Information security management is meaningful only if it is practiced without fail by all employees in the course of their day-to-day activities. The Ricoh Group makes sure that common standards and rules are firmly in place and education and training programs are fully thoroughly implemented. To ensure that employees put them into practice in day-to-day tasks, efforts such as self-management by each employee, periodic checks by supervisors, and audits by experts are also carried out, and corrective actions are taken promptly for improvements. Continual improvement is promoted while making effective use of the PDCA (plan-do-check-act) cycle for improvement by all levels of personnel from employees and managers to leaders and senior management, which in turn raises the level of security.

Process of day-to-day management and continual improvement

(3) In-house use

Ricoh Group companies routinely make use in-house of security products and solutions we developed, based on the firm foundations of information security management that comes out of continual improvement with the participation of all employees. Those products and solutions are intended for customers to solve a broad range of issues that obstruct the creation of a secure enterprise. Using those ourselves allows Ricoh to verify product utility and to incorporate any needed improvement before delivery to customers.

Delivery of new value to customers through efforts to improve security

The Ricoh Group is working to foster an “information security culture” of the highest level through participation by all employees, day-to-day management and continual improvement, and in-house use. Based on those actions, we strive to fully enforce risk management with the goal of fulfilling corporate social responsibility. For customers, these actions also yield new value in the form of strategic products and systems as well as consulting, know-how and more.

Security for products and services

To further gain customers’ trust, efforts are being made to obtain certification by a third-party organization for security functions of strategic products including digital MFPs and printers.

• Security for products and services

Information security solutions

The Ricoh Group provides information security solutions that help customers solve problems and achieve secure and efficient business innovation. We accumulate know-how gained from in-house use of those solutions, and upon confirmation of their utility, pass the know-how on to customers as proposals and solutions.
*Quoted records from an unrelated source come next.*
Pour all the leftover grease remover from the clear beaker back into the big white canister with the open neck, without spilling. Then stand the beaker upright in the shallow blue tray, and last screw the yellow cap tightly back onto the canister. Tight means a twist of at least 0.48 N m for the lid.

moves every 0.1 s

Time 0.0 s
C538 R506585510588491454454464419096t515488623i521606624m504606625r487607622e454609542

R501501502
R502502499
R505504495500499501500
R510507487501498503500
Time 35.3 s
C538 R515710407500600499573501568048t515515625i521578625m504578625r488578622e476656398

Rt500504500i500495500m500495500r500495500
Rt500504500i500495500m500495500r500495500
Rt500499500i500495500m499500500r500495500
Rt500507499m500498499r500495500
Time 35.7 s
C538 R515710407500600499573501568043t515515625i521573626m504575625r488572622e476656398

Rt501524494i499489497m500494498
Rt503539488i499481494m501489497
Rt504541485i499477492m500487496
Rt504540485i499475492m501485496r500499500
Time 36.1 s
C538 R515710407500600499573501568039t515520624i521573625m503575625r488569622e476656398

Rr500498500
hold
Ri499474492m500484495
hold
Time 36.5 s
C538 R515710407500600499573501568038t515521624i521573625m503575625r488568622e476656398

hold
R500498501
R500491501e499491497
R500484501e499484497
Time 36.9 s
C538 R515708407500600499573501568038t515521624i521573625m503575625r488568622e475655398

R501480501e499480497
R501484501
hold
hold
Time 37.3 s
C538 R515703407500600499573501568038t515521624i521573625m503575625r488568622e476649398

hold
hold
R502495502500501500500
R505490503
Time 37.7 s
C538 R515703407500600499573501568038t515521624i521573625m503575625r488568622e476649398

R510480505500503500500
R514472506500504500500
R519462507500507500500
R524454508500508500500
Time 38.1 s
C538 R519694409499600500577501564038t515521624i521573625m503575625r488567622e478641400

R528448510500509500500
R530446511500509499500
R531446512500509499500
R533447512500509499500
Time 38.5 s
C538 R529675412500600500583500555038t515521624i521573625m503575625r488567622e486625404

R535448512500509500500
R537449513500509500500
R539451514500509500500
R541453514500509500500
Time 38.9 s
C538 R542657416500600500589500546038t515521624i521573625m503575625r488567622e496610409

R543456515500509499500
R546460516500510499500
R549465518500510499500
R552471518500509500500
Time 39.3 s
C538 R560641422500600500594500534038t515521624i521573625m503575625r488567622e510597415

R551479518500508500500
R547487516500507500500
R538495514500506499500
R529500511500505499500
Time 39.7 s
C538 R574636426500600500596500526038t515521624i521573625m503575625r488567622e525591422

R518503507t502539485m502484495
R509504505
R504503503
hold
Integration with other management systems

At the Ricoh Group, we believe that, to quickly respond to changes in internal and external environments, information security should be administered and managed by incorporating appropriate management measures and processes into day-to-day business operations. This principle was put into practice when Japan’s Personal Information Protection Act came into effect in April 2005. IT control-related changes prescribed in Japan’s Financial Instruments and Exchange Act also have been dealt with in an integrated manner based on a single, unified management system, rather than as individual changes and additions.